Max Planck Institute for the Science of Human History, Kahlaische Str. 10, 07745, Jena, Germany.
Max Planck Institute for Evolutionary Anthropology, Deutscher Platz 6, 04103, Leipzig, Germany.
Behav Res Methods. 2022 Apr;54(2):864-884. doi: 10.3758/s13428-021-01650-1. Epub 2021 Aug 6.
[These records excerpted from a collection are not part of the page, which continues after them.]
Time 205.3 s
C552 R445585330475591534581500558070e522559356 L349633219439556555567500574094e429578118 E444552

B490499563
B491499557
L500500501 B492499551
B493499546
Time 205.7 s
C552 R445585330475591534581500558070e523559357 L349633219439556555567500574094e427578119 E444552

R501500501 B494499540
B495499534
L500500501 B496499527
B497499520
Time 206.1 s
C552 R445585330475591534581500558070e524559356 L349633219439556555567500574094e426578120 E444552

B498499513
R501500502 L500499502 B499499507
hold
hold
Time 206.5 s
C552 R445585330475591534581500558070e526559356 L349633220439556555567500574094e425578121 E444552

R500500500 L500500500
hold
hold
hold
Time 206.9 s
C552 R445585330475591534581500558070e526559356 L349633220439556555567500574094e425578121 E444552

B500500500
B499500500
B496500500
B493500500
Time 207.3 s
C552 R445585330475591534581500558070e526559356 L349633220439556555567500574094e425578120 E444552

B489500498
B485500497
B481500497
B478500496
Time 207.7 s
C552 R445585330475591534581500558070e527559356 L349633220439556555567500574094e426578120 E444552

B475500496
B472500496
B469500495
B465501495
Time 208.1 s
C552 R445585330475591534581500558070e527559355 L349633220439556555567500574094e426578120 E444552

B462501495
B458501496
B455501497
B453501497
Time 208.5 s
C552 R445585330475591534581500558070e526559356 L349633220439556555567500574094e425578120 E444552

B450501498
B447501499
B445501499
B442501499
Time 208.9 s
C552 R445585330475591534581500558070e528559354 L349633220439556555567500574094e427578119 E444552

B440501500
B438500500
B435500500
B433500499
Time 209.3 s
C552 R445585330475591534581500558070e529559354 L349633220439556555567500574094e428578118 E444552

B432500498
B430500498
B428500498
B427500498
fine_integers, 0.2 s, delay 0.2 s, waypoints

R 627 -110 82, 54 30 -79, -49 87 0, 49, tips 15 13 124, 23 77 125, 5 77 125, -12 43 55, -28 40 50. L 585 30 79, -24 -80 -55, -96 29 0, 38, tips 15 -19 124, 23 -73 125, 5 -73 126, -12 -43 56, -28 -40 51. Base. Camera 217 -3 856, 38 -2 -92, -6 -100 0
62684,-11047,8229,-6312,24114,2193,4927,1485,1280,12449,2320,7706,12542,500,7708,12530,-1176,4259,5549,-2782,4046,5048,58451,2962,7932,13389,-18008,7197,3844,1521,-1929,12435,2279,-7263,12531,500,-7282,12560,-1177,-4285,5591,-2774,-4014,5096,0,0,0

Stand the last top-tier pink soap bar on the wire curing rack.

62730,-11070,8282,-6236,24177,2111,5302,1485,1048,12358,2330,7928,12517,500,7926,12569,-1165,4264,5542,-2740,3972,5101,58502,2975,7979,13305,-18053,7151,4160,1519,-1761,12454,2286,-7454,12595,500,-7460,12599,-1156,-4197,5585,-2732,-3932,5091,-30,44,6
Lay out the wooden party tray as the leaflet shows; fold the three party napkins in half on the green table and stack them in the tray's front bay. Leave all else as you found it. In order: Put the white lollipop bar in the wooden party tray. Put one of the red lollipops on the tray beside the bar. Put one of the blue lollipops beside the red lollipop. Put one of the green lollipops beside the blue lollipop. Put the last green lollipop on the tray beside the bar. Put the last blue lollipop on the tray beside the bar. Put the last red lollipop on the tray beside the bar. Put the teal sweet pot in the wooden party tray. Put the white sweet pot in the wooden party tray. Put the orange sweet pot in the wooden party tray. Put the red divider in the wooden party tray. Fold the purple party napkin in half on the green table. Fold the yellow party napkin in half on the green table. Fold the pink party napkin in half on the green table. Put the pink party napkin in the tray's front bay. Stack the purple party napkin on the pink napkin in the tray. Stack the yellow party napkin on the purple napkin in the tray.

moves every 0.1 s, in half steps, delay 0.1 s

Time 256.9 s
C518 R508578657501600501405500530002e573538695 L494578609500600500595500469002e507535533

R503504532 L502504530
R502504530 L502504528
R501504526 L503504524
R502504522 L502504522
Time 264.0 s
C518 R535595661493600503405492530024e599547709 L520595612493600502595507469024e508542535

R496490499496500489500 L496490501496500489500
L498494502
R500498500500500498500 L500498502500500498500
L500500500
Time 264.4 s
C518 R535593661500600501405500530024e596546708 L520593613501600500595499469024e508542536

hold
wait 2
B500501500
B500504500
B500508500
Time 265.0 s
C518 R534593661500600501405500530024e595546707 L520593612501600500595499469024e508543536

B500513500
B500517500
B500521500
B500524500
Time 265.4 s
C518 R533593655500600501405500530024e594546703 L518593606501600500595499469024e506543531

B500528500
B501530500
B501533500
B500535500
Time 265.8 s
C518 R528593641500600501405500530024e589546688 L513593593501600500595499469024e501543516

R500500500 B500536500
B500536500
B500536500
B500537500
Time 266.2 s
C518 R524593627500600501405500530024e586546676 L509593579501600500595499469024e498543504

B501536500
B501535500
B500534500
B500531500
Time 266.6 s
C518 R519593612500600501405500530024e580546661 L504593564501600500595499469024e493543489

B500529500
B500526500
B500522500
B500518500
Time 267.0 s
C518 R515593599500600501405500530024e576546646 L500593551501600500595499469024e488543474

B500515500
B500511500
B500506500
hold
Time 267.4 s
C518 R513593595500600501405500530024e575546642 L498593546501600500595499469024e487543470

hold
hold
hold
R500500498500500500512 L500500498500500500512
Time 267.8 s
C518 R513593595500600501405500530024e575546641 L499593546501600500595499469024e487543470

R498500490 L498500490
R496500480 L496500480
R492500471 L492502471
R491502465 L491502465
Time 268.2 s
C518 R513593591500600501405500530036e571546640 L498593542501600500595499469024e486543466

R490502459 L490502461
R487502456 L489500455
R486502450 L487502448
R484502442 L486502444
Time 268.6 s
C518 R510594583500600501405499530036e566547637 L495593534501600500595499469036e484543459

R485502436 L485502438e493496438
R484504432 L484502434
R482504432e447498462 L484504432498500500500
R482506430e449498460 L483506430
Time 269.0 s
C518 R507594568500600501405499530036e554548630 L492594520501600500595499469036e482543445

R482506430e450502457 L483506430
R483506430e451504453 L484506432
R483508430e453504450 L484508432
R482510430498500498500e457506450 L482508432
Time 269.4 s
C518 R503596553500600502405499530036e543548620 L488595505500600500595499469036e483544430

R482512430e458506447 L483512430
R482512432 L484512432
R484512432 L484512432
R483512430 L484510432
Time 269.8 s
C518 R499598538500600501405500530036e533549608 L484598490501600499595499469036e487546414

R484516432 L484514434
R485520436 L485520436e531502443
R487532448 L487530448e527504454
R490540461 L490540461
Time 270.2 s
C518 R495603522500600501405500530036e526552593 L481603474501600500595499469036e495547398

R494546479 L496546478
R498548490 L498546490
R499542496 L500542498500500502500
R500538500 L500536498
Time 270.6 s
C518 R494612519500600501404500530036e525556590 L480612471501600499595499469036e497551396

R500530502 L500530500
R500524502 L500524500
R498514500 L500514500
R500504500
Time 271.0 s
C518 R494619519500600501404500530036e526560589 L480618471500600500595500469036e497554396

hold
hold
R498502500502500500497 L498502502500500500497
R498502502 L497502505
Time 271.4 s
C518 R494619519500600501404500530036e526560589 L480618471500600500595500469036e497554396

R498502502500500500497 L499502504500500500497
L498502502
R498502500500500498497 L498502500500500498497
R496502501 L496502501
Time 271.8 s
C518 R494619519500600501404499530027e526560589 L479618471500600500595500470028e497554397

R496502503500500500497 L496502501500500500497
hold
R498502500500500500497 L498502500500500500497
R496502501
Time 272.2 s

Psychologists and linguists collect various data on word and concept properties. In psychology, scholars have accumulated norms and ratings for a large number of words in languages with many speakers. In linguistics, scholars have accumulated cross-linguistic information about the relations between words and concepts. Until now, however, there have been no efforts to combine information from the two fields, which would allow comparison of psychological and linguistic properties across different languages. The Database of Cross-Linguistic Norms, Ratings, and Relations for Words and Concepts (NoRaRe) is the first attempt to close this gap. Building on a reference catalog that offers standardization of concepts used in historical and typological language comparison, it integrates data from psychology and linguistics, collected from 98 data sets, covering 65 unique properties for 40 languages. The database is curated with the help of manual, automated, semi-automated workflows and uses a software API to control and access the data. The database is accessible via a web application, the software API, or using scripting languages. In this study, we present how the database is structured, how it can be extended, and how we control the quality of the data curation process. To illustrate its application, we present three case studies that test the validity of our approach, the accuracy of our workflows, and the integrative potential of the database. Due to regular version updates, the NoRaRe database has the potential to advance research in psychology and linguistics by offering researchers an integrated perspective on both fields.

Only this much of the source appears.